As Dr. Martin Luther King observed, the United States “has socialism for the rich, rugged individualism for the poor.”
No, I am sorry, but this is again false: Just as Roosevelt´s economic rights (which were never signed by the USA) are not - at all - the same as socialism, the corporate billionaires do not enrich themselves by any kind of socialism, but by capitalist solidarity and cooperation.

Here is an outline of Roosevelt´s economic rights:
“In 1944, FDR proposed an economic bill of rights but died a year later and was never able to fulfill that vision. Our job, 75 years later,” Sanders said, “is to complete what Roosevelt started.”

He then set forth his vision of a 21st Century Economic Bill of Rights, which would recognize that all Americans should have:

    The right to a decent job that pays a living wage
    The right to quality health care
    The right to a complete education
    The right to affordable housing
    The right to a clean environment
    The right to a secure retirement

Sanders listed Democratic presidents vilified by the oligarchs of their time for their programs of alleged “socialism.” Lyndon Johnson was attacked for Medicare, Harry Truman’s proposed national health care program was dubbed “socialized medicine,” and Newt Gingrich called Bill Clinton’s health care plan “centralized bureaucratic socialism.”
No, I am sorry again: Holland and Western Europe had these rights - more or less, and excepting a clean environment, for over 50 years, without being socialist in any good sense.

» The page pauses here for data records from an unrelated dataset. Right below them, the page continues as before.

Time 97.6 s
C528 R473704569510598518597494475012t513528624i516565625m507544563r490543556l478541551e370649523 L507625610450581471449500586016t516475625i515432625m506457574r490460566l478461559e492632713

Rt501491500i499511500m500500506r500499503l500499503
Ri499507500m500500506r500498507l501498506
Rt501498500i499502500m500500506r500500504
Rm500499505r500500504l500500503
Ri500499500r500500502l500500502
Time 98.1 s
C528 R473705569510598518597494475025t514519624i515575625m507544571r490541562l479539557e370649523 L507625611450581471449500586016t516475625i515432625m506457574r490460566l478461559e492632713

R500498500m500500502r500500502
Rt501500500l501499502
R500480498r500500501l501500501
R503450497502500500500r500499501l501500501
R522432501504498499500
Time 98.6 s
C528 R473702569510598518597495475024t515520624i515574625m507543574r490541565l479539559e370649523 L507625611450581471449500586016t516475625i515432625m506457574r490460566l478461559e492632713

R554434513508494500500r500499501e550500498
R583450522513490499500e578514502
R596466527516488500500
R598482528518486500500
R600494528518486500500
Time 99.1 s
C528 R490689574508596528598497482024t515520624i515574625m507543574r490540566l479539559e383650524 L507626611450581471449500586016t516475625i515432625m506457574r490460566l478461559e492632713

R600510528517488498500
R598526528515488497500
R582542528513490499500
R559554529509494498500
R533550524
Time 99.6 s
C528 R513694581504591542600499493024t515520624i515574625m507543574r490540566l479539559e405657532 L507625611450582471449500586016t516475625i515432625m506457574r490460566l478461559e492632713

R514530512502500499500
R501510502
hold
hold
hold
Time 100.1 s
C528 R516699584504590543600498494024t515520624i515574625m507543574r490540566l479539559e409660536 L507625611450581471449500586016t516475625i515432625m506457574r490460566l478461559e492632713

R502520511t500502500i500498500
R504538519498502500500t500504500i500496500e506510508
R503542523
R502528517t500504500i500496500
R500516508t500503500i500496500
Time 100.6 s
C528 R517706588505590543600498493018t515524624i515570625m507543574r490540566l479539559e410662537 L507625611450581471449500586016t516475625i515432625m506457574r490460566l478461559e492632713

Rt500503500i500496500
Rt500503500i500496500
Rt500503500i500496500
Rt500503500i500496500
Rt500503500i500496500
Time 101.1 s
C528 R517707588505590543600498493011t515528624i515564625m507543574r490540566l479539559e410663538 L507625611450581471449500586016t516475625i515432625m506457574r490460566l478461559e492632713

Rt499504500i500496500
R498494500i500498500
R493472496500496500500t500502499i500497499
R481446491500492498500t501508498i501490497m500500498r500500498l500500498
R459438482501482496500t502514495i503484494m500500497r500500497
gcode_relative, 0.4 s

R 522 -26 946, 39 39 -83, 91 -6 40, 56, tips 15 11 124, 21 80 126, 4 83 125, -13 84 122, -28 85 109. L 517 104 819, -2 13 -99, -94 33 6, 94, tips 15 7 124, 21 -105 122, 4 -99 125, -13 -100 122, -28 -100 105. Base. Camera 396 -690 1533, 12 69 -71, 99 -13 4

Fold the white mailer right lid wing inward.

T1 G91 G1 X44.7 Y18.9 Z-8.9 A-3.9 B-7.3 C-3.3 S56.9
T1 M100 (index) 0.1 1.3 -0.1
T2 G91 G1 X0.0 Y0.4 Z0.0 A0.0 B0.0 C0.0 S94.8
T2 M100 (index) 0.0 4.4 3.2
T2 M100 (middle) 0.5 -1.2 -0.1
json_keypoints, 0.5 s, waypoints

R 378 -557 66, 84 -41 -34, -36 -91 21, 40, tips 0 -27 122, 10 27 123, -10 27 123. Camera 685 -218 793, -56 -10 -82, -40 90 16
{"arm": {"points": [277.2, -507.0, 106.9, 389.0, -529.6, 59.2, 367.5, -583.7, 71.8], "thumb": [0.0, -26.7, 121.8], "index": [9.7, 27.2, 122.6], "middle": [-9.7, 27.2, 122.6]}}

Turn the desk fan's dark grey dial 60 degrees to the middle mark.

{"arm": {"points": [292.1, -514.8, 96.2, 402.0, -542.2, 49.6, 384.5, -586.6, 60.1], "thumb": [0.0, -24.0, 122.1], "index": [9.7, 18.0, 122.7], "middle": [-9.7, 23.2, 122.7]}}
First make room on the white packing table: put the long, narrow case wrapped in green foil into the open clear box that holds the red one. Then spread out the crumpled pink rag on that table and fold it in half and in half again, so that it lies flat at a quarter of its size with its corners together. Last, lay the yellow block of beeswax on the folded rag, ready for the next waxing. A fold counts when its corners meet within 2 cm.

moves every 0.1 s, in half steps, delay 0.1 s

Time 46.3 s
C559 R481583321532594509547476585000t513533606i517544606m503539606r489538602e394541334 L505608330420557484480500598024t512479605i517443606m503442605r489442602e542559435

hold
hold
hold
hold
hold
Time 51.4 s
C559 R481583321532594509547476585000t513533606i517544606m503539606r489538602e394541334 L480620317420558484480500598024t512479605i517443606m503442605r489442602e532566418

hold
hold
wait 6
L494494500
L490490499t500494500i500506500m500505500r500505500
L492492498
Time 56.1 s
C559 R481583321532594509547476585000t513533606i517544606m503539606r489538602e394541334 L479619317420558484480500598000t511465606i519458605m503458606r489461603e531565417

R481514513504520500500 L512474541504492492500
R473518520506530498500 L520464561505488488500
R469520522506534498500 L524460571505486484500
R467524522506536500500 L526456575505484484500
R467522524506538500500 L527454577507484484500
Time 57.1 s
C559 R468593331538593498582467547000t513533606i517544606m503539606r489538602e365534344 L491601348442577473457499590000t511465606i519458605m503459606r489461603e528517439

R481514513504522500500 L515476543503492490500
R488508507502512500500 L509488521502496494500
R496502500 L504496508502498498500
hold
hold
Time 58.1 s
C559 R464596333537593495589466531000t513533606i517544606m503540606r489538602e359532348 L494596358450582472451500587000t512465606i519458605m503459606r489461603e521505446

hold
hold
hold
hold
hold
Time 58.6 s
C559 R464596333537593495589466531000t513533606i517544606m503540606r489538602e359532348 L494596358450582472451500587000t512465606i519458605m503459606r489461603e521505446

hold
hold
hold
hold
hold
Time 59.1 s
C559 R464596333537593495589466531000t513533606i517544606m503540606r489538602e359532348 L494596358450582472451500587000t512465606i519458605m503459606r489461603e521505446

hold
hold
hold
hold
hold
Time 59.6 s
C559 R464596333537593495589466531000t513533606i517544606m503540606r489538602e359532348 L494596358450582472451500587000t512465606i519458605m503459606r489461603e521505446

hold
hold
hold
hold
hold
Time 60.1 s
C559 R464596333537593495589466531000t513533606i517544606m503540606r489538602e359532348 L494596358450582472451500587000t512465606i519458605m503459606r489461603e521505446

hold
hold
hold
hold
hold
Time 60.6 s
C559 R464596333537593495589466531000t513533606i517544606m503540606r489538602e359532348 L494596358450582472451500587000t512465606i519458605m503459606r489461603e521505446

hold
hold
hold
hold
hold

And while I agree with Sanders it would be a very good thing if these economic rights were rights in the USA as well, I disagree with Cohn who says this is socialism: If it were, I´d be living in a socialist country the last 50+ years.

Here is the last bit that I quote from this article:
Moreover, a 2018 Gallup poll determined that a majority of young Americans have a positive opinion of socialism. According to a recent Axios poll, 55 percent of women between the ages of 18 and 54 would prefer to live in a socialist country.

Sanders said the U.S. and the rest of the world face two different political paths. “On one hand,” he noted, “there is a growing movement towards oligarchy and authoritarianism in which a small number of incredibly wealthy and powerful billionaires own and control a significant part of the economy and exert enormous influence over the political life of our country. On the other hand, in opposition to oligarchy, there is a movement of working people and young people who, in ever increasing numbers, are fighting for justice.”
No, I am sorry: I disagree with the first of the avobe quoted paragraphs, for the simple reason that I am fairly to very certain that few of the ¨young Americans¨ are able to give any halfway decent definition of socialism - as indeed Cohn isn´t, for which reason I do not recommend this article, because it is fundamentally confused.

Note

[1] I have now been saying since the end of 2015 that xs4all.nl is systematically ruining my site by NOT updating it within a few seconds, as it did between 1996 and 2015, but by updating it between two to seven days later, that is, if I am lucky.

They have claimed that my site was wrongly named in html: A lie. They have claimed that my operating system was out of date: A lie.

And they just don't care for my site, my interests, my values or my ideas. They have behaved now for 3 years as if they are the eagerly willing instruments of the US's secret services, which I will from now on suppose they are (for truth is dead in Holland).

The only two reasons I remain with xs4all is that my site has been there since 1996, and I have no reasons whatsoever to suppose that any other Dutch provider is any better (!!).